Father Campbell anchors annual boat Mass

Father Joe Campbell celebrates the annual boat Mass on Norris Lake on June 15. Photo by Deacon Patrick Murphy-Racey

Father Joe Campbell celebrates the annual boat Mass on Norris Lake on June 15.
Photo by Deacon Patrick Murphy-Racey

LAFOLLETTE — Father Joe Campbell’s streak of consecutive boat Masses without a rain-out is intact.

Father Campbell held Mass June 15 for about 85 people enjoying Norris Lake on Father’s Day weekend.

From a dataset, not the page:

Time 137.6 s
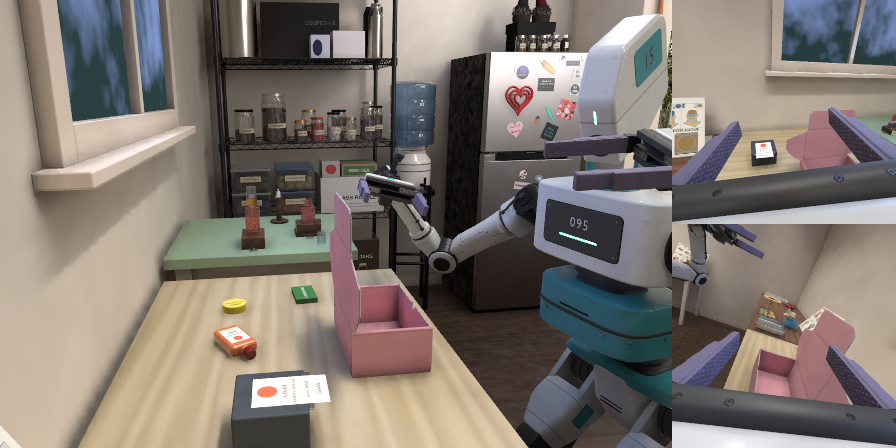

It was his 22nd Mass on the water.

And just as before, word spreads among Catholic boaters on Norris Lake that if it’s Father’s Day weekend, Father Campbell must be on the water to celebrate Mass, assisted by an altar server, a reader and Eucharistic ministers.

Father Campbell, pastor of Our Lady of Perpetual Help Church in LaFollette and Christ the King Church in Tazewell, held Mass for the 11th year in a cove near Powell Valley Marina just outside LaFollette in near perfect conditions—calm water, blue skies, and temperatures in the 80s. His boat Masses are held twice a year, in June and October.

Some 85 people aboard 20 boats and a personal watercraft participated in Father Joe Campbell's annual boat Mass on Norris Lake on June 15. Photo by Scott Dickman

Some 85 people aboard 20 boats and a personal watercraft participated in Father Joe Campbell’s annual boat Mass on Norris Lake on June 15.
Photo by Scott Dickman

After he picked up several Mass-goers at the marina, Father Campbell steered his pontoon boat toward the cove as boaters from across the lake fell in behind him.

As he reached the houseboat with a spacious covered bow that a parishioner donated for the day to serve as a marine altar, 18 other boats and a personal watercraft tied off next to the houseboat to receive Father Campbell’s homily and holy Communion.

Father Campbell said the boat Mass seemed like a natural thing to do because during the summer the OLPH parish nearly triples in size as Catholics from Ohio travel south to vacation on the lake and many of them own houses and condos.

“We gather today in God’s chapel. Eleven years of doing a boat Mass and no rain yet. God likes the fact that we gather on the lake and do boat Masses, otherwise we would have had monsoons, and hurricanes, and horrible rains, and so on. So we gather in God’s chapel today on Father’s Day weekend to come together to pray and to ask God to make us a better world—a safe place for our children, and a place where we really get to enjoy our lives,” Father Campbell said as he began his homily.